Like Pancrase, Shooto Japan was once also on UFC Fight Pass. But since they departed that service a few years back, there has been no option for international viewers.

Shooto Japan is one of the most important promotions in the country. It is producing stars and sending many to the international stage – currently, flyweight Tatsuro Taira has eyes on him in the UFC. But due to the promotion’s lack of access on an international stage, many of these names are hard to discover for many viewers unless they break out of the promotion.

Other Notes From The Week

  • This week was quite slow for the Japanese scene, with none of the big players putting on a card. But that’s not to say nothing happened…
    • Fighting NEXUS held their 28th show on Sunday in Tokyo.
    • Bantamweight prospect Takuma Sudo took his first pro loss in the main event, losing a title bout against defending champion Yasuhiro Kawamura. Sudo had six wins going into the fight, including a victory over Shooto Watanabe at a RIZIN card from April!
    • In other prospect news, Takeji Yokoyama earned his third win in the co-main event, submitting Fabio Harada with a rear naked choke. Yokoyama now has a pro record of three wins.
    • Also: Kento Tsuruya, the brother of Rei Tsuruya, won his pro debut against Noboru Takeshita.
    • GONG wrote a report on the event.
  • Shooto Japan recently announced the full card for their September 19th Korakuen Hall show.
    • Upgraded from interim champ to regular titleholder, Junji Ito will face Jo Arai in the main event.
      • Arai is a really interesting name. A few years ago, he had a negative record of four wins, nine losses, and two draws. He has turned things around in recent years and will enter this weekend’s title bout on a six-fight winning streak.
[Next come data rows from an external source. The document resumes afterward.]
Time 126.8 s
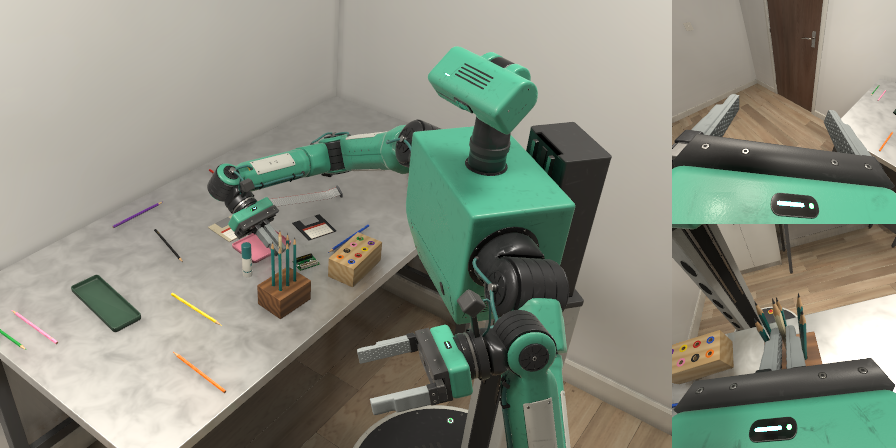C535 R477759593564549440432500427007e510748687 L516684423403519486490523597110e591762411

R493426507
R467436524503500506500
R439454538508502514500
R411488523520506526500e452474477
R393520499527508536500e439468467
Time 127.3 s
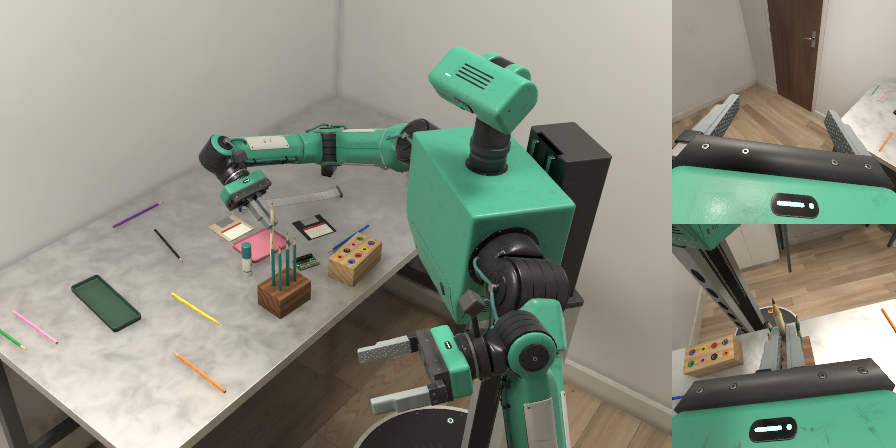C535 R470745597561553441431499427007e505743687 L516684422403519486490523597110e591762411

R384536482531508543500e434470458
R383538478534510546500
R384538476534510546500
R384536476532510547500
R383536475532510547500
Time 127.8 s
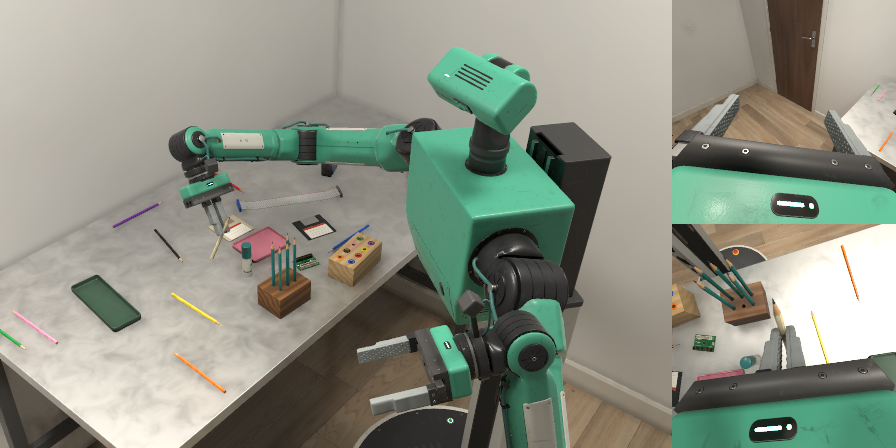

    • Other quick takeaways: Coming off a quick win on a “Road To UFC” event recently, 19-year-old Takeru Uchida will return to Shooto Japan to face Yuto Sekiguchi. Undefeated Chihiro Sawada and veteran Hisae Watanabe are also expected to appear (but not against each other, to be clear).
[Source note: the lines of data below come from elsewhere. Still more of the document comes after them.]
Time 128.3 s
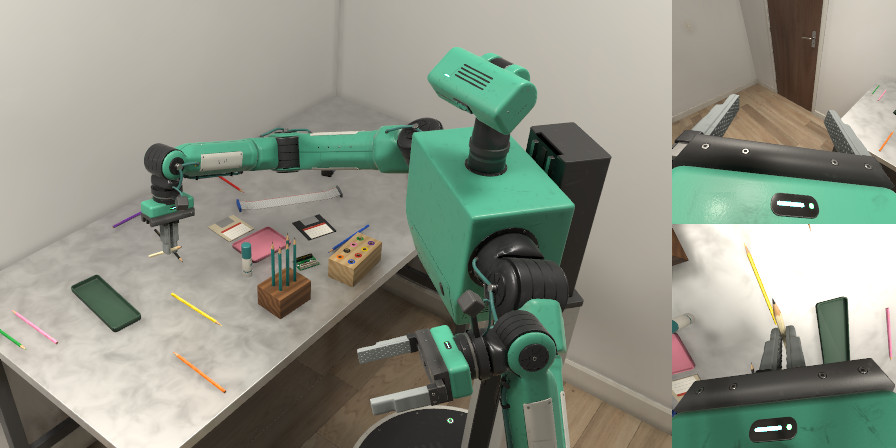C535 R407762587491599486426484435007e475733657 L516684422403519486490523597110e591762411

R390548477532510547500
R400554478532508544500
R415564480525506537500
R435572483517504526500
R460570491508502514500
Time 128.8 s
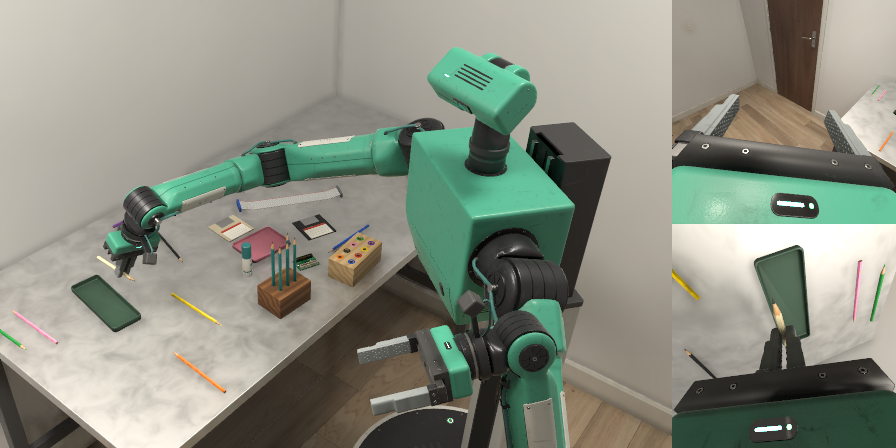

    • More info via GONG. 
  • A series of fights have been announced for Pancrase’s September 11th show.
    • After a three-fight run in RIZIN, Akira will return to Pancrase to face Koshi Matsumoto in an interim lightweight title fight.
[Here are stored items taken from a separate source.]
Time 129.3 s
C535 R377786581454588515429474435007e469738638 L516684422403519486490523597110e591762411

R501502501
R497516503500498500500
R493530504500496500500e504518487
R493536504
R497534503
    • Strawweight Karen will compete in a non-title bout, facing Momoka Hoshuyama.
    • Sayako will also return on the card, appearing for the first time since 2019!
  • Thailand’s Rajadamnern Stadium is promoting a Muay Thai fight between Kota Miura and legend Buakaw for August 19th. That’s… quite the odd pairing.
  • When DEEP Impact announced their flyweight grand prix recently, there was one “X” left in the bracket. We have now learned that RIZIN alum Yuto Uda will take that final spot, facing Chikara Shimabukuro at the promotion’s September 11th show.
  • Wasn’t able to squeeze this into last week’s issue in time, but it’s still worth mentioning. CJ of Sogo-Kaku attended RIZIN 37 and has some quick thoughts on the event. His note about the crowd filing out of the event earlier was particularly interesting to me. Here’s his full report.
  • And if you are craving some more takes on RIZIN 37, the We Are RIZIN podcast had a discussion a few days ago. Give it a watch here.
  • The International Report is here once again:
    • A rough week for JMMA on the international stage.
    • Takashi Sato took his third consecutive UFC loss on Saturday, suffering a brutal head kick knockout against “The Ultimate Fighter” winner Bryan Battle.
    • Masuto Kawana and Michinori Tanaka lost their respective bouts at LFA 138 on Friday night.
    • This week: three-fight RIZIN alum Valentin Moldavsky is back, facing Steve Mowry in the co-main event of Bellator 284 on Friday night.
    • One more thing to note: undefeated flyweight Tatsuro Taira is expected to return in October.
  • Ending this week’s notes with a quick thank you. “JMMA Monday” has slowly turned into one of my favorite things to work on every week, and I’m truly glad that people enjoy reading it. More fun/intriguing/interesting work is around the corner.